It's another week on the countdown to Christmas. Isn't that great? I just remember last year celebration and it was not so long ago. I also remember discovering that I was pregnant. All the magical and fabulous sensation of the excitement of the baby to be.
We wanted this baby for so long and finally we were able to have him. This was my 3rd pregnancy - I have 2 girls, and I thought that I knew the 9 month drill.
How wrong I was...
No one told me that baby boys and baby girls pregnancies are WAY too different. No one told me that the morning sickness can start whenever the baby boy feels like to, even if is at the second trimester when you suppose to be feeling all fine and dandy. No one told me that
when the doctor said "Not Hanky-Panky with Daddy" until further notice because you need to
bed rest, is when you want to "Hanky-Panky" with
Daddy. No one told me that bed rest is a pain in the butt, and watching TV all day can make you feel cranky.
No one told me that I'll start swelling for not apparent reason and look like Big Hero 6.
No one told me that I'll be extra emotional and the thought of having to leave my girl for few days due to the baby's arrival make me crack into tears of desperation - without warning. No one told me that even looking at my girl's face will brought the thought of having to leave her for few days due to the baby's arrival and make me crack into tears of desperation - without warning ALL OVER AGAIN.
And the Oh-so-expected-day arrives and when you thought that the emotional roll-coaster was over... It start again with a different and strong twist. No one told me that all the pain will disappear as soon as I locked eyes into my Tiny Human.
No one told me that the sound of his cry is the most magical thing in the world. No one told me nor warned me of the overwhelming feeling that consumed me the first time that my girl holded her new Tiny Brother in her arms.
No one told me that I'll fall in love all over again with my family. No one told me that a proud and protective Big Sister is the most beautiful thing.
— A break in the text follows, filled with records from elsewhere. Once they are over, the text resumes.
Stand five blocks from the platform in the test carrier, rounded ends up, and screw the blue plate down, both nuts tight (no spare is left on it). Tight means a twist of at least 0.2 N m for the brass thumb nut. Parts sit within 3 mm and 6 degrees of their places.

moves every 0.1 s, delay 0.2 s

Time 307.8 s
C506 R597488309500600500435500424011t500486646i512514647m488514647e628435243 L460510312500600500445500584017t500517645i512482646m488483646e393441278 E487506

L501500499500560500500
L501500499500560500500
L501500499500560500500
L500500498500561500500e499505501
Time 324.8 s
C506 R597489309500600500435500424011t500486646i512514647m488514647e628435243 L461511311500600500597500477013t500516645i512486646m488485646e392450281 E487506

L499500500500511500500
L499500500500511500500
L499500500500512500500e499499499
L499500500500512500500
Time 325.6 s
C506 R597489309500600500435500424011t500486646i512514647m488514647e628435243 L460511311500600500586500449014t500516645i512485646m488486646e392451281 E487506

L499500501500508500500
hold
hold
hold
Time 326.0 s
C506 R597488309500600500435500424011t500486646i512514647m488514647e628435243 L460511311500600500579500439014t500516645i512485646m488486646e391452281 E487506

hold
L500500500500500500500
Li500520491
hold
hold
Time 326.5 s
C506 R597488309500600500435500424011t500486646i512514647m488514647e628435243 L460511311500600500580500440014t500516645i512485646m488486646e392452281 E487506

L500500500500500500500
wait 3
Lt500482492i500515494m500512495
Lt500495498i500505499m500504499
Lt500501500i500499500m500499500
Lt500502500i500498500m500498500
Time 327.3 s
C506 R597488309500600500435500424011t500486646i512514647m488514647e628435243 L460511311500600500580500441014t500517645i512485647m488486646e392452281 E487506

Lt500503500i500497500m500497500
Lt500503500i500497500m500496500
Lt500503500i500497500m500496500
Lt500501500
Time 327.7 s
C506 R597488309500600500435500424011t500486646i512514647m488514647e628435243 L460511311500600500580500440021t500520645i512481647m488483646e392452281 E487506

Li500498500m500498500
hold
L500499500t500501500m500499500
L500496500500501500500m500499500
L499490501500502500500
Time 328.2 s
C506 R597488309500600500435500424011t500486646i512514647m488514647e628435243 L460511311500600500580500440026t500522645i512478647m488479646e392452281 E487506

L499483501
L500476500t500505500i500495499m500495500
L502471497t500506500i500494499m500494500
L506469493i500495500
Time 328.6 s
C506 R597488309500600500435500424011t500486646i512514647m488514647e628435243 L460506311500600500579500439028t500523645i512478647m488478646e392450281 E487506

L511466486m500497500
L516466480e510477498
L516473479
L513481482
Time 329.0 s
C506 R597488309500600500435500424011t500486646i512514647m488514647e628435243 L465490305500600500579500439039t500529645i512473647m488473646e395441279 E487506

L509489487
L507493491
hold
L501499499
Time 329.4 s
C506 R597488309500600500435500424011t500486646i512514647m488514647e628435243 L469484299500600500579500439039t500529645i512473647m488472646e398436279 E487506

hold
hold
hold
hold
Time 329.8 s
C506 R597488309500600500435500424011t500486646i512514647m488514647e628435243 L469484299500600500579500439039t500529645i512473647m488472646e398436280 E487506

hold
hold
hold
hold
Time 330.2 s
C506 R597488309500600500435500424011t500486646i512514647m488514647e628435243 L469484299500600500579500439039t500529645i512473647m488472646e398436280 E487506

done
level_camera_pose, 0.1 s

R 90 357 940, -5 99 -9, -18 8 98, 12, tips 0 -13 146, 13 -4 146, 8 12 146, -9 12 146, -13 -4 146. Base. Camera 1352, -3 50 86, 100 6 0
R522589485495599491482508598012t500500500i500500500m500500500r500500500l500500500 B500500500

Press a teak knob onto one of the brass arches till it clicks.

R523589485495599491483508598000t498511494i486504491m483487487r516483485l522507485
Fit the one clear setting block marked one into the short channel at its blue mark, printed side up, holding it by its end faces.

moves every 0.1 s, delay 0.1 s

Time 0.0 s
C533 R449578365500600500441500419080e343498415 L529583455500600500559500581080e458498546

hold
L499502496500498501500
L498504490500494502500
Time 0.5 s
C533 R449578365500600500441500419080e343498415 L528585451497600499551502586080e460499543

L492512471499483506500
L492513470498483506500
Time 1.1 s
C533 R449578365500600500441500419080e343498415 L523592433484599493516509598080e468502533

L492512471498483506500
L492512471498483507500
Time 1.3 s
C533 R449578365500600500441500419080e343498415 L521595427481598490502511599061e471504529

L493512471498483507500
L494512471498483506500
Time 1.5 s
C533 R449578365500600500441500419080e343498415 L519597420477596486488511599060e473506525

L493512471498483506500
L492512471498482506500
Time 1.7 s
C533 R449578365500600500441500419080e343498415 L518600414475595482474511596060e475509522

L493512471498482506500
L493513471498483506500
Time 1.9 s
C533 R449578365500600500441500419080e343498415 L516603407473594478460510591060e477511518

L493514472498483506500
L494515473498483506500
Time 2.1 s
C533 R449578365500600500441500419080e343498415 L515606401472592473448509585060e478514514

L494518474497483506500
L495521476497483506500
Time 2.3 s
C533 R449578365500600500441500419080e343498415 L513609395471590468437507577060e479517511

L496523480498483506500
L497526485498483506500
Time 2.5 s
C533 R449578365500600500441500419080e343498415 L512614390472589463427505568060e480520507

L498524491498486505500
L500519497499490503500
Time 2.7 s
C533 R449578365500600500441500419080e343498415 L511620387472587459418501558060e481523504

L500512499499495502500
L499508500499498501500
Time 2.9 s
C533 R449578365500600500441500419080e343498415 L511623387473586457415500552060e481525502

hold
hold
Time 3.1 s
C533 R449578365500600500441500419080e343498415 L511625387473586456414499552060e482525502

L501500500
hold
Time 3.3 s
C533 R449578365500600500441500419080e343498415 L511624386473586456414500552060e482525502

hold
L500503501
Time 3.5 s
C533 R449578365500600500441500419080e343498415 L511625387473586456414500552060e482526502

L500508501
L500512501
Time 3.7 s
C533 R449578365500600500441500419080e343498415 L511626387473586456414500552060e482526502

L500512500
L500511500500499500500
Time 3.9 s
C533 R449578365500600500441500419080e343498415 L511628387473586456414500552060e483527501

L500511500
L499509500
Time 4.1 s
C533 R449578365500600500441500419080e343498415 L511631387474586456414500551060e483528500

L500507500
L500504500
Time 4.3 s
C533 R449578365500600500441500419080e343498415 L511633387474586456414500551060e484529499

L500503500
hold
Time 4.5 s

No one told me that I will be able to love her more - if that was even possible. No one told me that from being a Project Manager and a Mama of 1, I will became a comfy bed...
No one told me that I will develop a "fetish" for Tiny Human's feet.
No one told me that such a Tiny thing could be so darn funny.
No one told me that when he sleeps, I want to silence the world outside.
No one told me that when he cries I feel like dying inside and will do anything to stop his discomfort.
No one told me that those eyes will melt all my insides.
No one told me that his personality will be so much like mine.
No one told me that with only one hour of sleep I will survive the day. No one told me that all my years of experience as a Project Manager will be used to manage my Tiny Human. No one told me that an elaborated schedule needs to be establish with intervals of 3 hours per breastfeeding. No one told me that after each feeding I could eat an elephant (didn't happen before). No one told me that the Tiny Human can stay awake for so long, that only few minutes of sleep while eating or burping are enough.
No one told me that he will be so handsome and adorable.
And no one told me that I'll become Sting-Every-Breath-You-Take's Psycho... (This is one of the most misinterpreted songs ever. It is about an obsessive stalker, even it sounds like a love song.) I was already a Neurotic Mom, but no one told me that I'll become a whole new (higher) level of neurotic.
Every breath you take and every move you make
Every bond you break, every step you take, I'll be watching you
Every single day and every word you say
Every game you play, every night you stay, I'll be watching you
Enjoy your family, the Tiny Humans in your life, the little miracles that surrounds you. Be grateful for your sleepless nights, the dark circle under your eyes, the tiredness of your body. Time go too quickly and you'll missed all those things that no one told you about, but are the greatest of all.